- GLUE(General Language Understanding Evaluation)benchmark is a collection of resources for training, evaluating, and analyzing natural language understanding systems.
- 官网
GLUE 数据集汇总
The Multi-Genre Natural Language Inference Corpus is a crowdsourced collection of sentence pairs with textual entailment annotations.
- Given a premise sentence and a hypothesis sentence, the task is to predict whether the premise entails the hypothesis (entailment), contradicts the hypothesis (contradiction), or neither (neutral).

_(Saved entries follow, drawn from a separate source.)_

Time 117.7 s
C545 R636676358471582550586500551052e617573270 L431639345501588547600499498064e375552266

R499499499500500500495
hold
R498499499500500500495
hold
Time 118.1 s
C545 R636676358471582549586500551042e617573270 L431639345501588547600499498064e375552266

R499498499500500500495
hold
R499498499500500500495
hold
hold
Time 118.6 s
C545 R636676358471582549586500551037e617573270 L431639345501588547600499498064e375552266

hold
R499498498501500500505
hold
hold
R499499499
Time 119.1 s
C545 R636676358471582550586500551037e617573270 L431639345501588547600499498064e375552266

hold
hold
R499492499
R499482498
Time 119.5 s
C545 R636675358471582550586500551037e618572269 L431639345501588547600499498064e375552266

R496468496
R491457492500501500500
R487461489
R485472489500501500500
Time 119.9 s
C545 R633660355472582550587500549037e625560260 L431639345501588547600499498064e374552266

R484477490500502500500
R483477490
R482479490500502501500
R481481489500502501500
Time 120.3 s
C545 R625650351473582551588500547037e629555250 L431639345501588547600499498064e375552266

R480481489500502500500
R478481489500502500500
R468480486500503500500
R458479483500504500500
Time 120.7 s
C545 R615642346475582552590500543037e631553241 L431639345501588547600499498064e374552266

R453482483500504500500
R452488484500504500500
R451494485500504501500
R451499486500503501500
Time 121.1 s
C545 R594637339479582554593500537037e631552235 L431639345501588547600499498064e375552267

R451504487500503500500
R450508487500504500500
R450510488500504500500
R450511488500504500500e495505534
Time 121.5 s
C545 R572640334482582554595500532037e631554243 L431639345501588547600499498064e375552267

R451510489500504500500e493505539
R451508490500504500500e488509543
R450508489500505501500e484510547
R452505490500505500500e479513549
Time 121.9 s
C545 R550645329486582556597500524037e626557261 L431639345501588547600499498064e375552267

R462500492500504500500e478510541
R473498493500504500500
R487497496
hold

- The premise sentences are gathered from ten different sources, including transcribed speech, fiction, and government reports. The authors of the benchmark use the standard test set, for which they obtained private labels from the RTE authors, and evaluate on both the matched (in-domain) and mismatched (cross-domain) section. They also uses and recommend the SNLI corpus as 550k examples of auxiliary training data.
(2)mnli_matched
The matched validation and test splits from MNLI. See the “mnli” BuilderConfig for additional information.
(3)mnli_mismatched
The mismatched validation and test splits from MNLI. See the “mnli” BuilderConfig for additional information.
(4)qnli
- The Stanford Question Answering Dataset is a question-answering dataset consisting of question-paragraph pairs, where one of the sentences in the paragraph (drawn from Wikipedia) contains the answer to the corresponding question (written by an annotator).
- The authors of the benchmark convert the task into sentence pair classification by forming a pair between each question and each sentence in the corresponding context, and filtering out pairs with low lexical overlap between the question and the context sentence. The task is to determine whether the context sentence contains the answer to the question.
This modified version of the original task removes the requirement that the model select the exact answer, but also removes the simplifying assumptions that the answer is always present in the input and that lexical overlap is a reliable cue.
(5)wnli
The Winograd Schema Challenge (Levesque et al., 2011) is a reading comprehension task in which a system must read a sentence with a pronoun and select the referent of that pronoun from a list of choices.
- The examples are manually constructed to foil simple statistical methods: Each one is contingent on contextual information provided by a single word or phrase in the sentence.
- To convert the problem into sentence pair classification, the authors of the benchmark construct sentence pairs by replacing the ambiguous pronoun with each possible referent. The task is to predict if the sentence with the pronoun substituted is entailed by the original sentence. They use a small evaluation set consisting of new examples derived from fiction books that was shared privately by the authors of the original corpus. While the included training set is balanced between two classes, the test set is imbalanced between them (65% not entailment). Also, due to a data quirk, the development set is adversarial: hypotheses are sometimes shared between training and development examples, so if a model memorizes the training examples, they will predict the wrong label on corresponding development set example.
- As with QNLI, each example is evaluated separately, so there is not a systematic correspondence between a model’s score on this task and its score on the unconverted original task.
- The authors of the benchmark call converted dataset WNLI (Winograd NLI).